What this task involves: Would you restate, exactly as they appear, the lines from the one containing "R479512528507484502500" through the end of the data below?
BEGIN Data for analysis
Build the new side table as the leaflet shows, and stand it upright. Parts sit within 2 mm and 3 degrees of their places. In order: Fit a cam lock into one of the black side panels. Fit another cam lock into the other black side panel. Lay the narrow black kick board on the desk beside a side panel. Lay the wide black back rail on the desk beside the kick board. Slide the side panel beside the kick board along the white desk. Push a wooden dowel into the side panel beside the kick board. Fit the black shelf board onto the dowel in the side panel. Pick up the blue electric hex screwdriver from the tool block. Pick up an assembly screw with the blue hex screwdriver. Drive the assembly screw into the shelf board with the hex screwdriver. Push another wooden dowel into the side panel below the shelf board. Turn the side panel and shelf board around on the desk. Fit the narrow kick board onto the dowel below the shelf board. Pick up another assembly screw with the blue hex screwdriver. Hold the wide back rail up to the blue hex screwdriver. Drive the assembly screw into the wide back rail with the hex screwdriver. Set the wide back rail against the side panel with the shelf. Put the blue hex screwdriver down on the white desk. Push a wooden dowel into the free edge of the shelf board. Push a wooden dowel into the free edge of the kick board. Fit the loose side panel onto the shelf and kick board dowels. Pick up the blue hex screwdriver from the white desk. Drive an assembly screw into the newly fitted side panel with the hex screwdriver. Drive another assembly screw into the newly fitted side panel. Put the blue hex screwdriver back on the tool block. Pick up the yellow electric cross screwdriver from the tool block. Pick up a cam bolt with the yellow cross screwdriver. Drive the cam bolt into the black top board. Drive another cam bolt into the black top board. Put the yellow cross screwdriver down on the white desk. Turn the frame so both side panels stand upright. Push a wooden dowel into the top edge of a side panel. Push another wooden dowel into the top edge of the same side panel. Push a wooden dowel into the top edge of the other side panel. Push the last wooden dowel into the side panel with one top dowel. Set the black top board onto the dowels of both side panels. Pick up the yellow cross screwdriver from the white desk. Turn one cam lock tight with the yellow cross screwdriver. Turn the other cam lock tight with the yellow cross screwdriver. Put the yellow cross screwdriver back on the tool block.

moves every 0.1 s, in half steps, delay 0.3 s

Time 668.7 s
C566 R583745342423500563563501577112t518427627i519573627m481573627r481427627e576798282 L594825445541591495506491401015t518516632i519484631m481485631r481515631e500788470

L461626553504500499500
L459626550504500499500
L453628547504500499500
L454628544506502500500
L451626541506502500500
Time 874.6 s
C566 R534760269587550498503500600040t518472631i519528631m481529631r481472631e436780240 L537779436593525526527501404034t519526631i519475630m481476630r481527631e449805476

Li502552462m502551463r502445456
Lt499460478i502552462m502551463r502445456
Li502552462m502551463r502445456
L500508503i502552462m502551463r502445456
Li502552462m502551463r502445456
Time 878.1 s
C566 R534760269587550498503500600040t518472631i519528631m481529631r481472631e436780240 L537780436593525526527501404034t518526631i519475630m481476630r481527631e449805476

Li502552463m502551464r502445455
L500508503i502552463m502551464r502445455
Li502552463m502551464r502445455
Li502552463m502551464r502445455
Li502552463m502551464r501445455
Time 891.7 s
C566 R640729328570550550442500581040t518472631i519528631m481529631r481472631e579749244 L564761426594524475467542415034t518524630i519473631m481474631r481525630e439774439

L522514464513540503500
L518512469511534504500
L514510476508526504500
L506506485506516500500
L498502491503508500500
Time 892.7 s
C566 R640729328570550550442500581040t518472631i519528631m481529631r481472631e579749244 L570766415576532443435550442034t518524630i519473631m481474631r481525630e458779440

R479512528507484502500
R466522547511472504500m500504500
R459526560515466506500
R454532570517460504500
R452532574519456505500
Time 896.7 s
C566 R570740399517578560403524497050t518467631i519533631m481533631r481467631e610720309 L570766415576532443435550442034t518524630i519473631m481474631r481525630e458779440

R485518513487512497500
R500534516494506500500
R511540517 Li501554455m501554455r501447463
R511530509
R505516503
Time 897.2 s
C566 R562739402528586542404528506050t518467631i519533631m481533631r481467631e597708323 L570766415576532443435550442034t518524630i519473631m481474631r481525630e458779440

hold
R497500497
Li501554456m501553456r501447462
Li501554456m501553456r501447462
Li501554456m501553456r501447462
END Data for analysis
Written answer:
R479512528507484502500
R466522547511472504500m500504500
R459526560515466506500
R454532570517460504500
R452532574519456505500
Time 896.7 s
C566 R570740399517578560403524497050t518467631i519533631m481533631r481467631e610720309 L570766415576532443435550442034t518524630i519473631m481474631r481525630e458779440

R485518513487512497500
R500534516494506500500
R511540517 Li501554455m501554455r501447463
R511530509
R505516503
Time 897.2 s
C566 R562739402528586542404528506050t518467631i519533631m481533631r481467631e597708323 L570766415576532443435550442034t518524630i519473631m481474631r481525630e458779440

hold
R497500497
Li501554456m501553456r501447462
Li501554456m501553456r501447462
Li501554456m501553456r501447462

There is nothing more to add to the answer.